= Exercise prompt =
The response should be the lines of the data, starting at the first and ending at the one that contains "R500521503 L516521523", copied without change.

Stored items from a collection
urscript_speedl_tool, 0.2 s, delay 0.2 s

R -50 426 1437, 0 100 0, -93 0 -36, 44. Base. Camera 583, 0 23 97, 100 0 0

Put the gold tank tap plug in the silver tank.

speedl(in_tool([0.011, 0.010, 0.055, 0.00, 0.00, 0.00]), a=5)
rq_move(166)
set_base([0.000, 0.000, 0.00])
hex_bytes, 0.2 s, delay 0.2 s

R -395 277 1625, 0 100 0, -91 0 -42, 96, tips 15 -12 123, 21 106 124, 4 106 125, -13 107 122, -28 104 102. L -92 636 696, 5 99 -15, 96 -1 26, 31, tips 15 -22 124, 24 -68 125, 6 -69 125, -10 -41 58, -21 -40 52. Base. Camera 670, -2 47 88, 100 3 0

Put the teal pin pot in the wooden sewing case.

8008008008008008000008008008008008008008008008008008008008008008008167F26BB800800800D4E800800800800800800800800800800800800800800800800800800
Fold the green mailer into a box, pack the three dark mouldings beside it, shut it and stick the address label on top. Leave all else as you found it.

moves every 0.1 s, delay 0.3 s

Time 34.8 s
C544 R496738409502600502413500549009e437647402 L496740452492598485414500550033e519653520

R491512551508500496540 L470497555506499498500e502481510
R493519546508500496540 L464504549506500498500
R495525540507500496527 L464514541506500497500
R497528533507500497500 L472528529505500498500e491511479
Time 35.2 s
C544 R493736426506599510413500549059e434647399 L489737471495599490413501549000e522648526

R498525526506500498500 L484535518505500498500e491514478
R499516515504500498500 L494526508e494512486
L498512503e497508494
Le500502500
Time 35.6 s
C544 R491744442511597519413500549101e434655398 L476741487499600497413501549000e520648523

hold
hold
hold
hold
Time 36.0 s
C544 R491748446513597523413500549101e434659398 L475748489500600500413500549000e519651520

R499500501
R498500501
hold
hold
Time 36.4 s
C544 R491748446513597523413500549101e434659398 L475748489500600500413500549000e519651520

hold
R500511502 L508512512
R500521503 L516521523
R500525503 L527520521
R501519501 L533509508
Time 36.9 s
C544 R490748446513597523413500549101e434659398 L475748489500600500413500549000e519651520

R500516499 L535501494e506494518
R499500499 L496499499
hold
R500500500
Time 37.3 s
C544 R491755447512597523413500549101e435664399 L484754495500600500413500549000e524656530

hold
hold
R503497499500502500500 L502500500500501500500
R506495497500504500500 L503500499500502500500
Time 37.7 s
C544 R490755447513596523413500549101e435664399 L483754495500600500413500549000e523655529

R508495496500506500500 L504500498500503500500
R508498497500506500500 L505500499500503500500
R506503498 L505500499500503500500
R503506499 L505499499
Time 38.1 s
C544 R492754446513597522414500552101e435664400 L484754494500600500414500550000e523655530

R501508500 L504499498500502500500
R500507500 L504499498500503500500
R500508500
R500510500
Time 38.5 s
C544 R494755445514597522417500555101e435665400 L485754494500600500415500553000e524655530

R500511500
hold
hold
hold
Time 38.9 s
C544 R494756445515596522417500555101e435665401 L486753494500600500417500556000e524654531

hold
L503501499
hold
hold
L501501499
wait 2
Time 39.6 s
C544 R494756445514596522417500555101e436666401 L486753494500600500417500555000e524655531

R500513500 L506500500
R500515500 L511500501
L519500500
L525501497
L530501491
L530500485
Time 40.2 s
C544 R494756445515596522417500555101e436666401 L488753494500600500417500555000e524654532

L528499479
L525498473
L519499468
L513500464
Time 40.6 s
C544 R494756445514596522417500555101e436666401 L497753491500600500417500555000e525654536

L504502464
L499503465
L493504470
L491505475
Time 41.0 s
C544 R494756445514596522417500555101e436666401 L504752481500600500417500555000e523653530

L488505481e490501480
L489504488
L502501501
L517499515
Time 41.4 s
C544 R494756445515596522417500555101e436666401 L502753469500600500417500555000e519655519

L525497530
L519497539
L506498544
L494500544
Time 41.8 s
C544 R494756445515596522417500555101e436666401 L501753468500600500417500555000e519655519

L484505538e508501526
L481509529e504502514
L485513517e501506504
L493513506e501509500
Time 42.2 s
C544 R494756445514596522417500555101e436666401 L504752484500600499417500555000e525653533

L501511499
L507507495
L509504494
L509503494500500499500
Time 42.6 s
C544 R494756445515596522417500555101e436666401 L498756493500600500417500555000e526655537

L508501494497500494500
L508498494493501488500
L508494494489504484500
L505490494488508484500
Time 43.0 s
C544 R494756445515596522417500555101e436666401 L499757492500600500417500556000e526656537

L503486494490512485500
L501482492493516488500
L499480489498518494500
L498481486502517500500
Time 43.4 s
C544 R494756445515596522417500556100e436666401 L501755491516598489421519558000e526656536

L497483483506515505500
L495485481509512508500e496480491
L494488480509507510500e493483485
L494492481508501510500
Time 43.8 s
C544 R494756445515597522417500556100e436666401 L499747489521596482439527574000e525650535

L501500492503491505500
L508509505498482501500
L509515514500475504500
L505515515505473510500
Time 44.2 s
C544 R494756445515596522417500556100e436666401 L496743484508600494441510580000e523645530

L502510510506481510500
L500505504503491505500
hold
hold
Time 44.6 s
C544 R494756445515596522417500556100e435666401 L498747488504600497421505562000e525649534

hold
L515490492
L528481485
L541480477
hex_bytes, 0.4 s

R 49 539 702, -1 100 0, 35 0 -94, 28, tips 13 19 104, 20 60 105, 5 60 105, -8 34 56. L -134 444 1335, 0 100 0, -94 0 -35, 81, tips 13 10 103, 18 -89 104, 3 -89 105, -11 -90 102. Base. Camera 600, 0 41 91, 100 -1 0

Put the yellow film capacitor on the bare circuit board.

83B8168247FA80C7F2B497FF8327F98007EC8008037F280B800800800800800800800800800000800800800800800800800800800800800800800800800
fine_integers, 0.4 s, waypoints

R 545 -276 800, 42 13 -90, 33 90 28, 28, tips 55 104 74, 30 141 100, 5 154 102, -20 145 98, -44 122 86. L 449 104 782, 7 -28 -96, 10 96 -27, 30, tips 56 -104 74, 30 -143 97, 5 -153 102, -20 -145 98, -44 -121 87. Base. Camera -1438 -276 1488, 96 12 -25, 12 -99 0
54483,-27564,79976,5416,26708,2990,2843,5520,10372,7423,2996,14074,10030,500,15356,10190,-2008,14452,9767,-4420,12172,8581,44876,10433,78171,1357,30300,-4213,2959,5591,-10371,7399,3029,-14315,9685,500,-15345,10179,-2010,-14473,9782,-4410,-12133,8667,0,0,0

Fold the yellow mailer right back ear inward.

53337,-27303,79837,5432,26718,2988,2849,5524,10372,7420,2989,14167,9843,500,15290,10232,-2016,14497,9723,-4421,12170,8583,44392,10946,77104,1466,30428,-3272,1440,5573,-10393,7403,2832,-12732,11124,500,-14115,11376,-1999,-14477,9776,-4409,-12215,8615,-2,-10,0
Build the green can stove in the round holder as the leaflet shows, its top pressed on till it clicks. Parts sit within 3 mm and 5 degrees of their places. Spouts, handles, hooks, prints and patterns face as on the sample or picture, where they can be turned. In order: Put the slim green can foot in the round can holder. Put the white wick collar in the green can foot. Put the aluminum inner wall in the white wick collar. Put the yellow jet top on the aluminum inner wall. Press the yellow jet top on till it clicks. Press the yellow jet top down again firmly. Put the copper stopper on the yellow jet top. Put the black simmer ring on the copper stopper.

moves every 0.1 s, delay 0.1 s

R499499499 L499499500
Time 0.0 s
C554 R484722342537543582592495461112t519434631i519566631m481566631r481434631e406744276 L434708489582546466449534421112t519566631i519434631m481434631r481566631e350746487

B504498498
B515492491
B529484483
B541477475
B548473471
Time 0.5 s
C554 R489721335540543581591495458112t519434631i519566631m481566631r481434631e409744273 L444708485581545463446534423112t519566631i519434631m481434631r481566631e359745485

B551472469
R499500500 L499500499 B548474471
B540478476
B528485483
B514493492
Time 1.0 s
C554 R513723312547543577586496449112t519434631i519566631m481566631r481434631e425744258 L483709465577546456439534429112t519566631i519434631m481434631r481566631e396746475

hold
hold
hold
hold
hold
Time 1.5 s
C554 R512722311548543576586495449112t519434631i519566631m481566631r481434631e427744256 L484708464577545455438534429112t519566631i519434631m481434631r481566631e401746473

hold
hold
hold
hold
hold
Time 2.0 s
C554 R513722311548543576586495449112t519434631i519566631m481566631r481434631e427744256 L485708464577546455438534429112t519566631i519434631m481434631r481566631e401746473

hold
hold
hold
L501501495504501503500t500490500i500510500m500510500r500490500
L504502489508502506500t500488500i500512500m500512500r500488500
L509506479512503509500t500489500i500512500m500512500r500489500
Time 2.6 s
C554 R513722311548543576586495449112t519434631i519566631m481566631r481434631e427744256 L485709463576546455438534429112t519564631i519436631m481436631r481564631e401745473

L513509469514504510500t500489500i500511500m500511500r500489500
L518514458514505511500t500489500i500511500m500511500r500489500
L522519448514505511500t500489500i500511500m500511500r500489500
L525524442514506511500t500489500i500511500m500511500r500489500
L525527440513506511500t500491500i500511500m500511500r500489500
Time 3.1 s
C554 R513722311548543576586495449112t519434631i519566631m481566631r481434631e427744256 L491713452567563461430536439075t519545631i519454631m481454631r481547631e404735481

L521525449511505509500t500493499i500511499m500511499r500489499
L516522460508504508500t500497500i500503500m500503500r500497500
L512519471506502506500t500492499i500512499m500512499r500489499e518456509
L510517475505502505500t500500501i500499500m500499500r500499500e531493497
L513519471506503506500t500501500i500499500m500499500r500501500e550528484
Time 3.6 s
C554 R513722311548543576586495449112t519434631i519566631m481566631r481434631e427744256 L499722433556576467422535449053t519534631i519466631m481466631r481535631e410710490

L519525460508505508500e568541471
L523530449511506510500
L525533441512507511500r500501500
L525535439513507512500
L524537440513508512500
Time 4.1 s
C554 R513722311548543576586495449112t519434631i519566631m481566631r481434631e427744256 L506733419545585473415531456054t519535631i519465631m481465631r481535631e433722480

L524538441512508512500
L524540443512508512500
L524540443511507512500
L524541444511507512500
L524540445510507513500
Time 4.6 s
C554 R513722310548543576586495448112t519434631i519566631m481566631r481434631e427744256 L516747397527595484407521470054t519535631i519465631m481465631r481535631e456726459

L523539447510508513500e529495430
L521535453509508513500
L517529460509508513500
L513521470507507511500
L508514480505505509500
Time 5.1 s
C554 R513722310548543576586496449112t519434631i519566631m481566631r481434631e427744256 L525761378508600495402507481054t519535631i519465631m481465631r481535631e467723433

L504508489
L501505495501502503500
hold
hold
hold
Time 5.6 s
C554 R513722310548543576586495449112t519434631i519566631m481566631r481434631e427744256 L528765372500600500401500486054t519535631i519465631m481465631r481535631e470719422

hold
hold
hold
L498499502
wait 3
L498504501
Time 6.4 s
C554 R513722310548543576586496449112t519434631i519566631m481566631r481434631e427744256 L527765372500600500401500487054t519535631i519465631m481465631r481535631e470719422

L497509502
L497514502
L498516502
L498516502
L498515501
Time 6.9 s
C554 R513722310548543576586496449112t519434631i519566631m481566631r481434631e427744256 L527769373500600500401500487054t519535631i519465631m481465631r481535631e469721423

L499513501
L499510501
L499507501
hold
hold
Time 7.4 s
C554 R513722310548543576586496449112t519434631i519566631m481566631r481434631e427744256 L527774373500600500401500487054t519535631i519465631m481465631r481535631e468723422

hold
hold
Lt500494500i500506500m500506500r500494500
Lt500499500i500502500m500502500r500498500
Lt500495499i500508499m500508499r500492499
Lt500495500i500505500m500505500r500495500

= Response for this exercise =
urscript_speedl_tool, 0.2 s, delay 0.2 s

R -50 426 1437, 0 100 0, -93 0 -36, 44. Base. Camera 583, 0 23 97, 100 0 0

Put the gold tank tap plug in the silver tank.

speedl(in_tool([0.011, 0.010, 0.055, 0.00, 0.00, 0.00]), a=5)
rq_move(166)
set_base([0.000, 0.000, 0.00])
hex_bytes, 0.2 s, delay 0.2 s

R -395 277 1625, 0 100 0, -91 0 -42, 96, tips 15 -12 123, 21 106 124, 4 106 125, -13 107 122, -28 104 102. L -92 636 696, 5 99 -15, 96 -1 26, 31, tips 15 -22 124, 24 -68 125, 6 -69 125, -10 -41 58, -21 -40 52. Base. Camera 670, -2 47 88, 100 3 0

Put the teal pin pot in the wooden sewing case.

8008008008008008000008008008008008008008008008008008008008008008008167F26BB800800800D4E800800800800800800800800800800800800800800800800800800
Fold the green mailer into a box, pack the three dark mouldings beside it, shut it and stick the address label on top. Leave all else as you found it.

moves every 0.1 s, delay 0.3 s

Time 34.8 s
C544 R496738409502600502413500549009e437647402 L496740452492598485414500550033e519653520

R491512551508500496540 L470497555506499498500e502481510
R493519546508500496540 L464504549506500498500
R495525540507500496527 L464514541506500497500
R497528533507500497500 L472528529505500498500e491511479
Time 35.2 s
C544 R493736426506599510413500549059e434647399 L489737471495599490413501549000e522648526

R498525526506500498500 L484535518505500498500e491514478
R499516515504500498500 L494526508e494512486
L498512503e497508494
Le500502500
Time 35.6 s
C544 R491744442511597519413500549101e434655398 L476741487499600497413501549000e520648523

hold
hold
hold
hold
Time 36.0 s
C544 R491748446513597523413500549101e434659398 L475748489500600500413500549000e519651520

R499500501
R498500501
hold
hold
Time 36.4 s
C544 R491748446513597523413500549101e434659398 L475748489500600500413500549000e519651520

hold
R500511502 L508512512
R500521503 L516521523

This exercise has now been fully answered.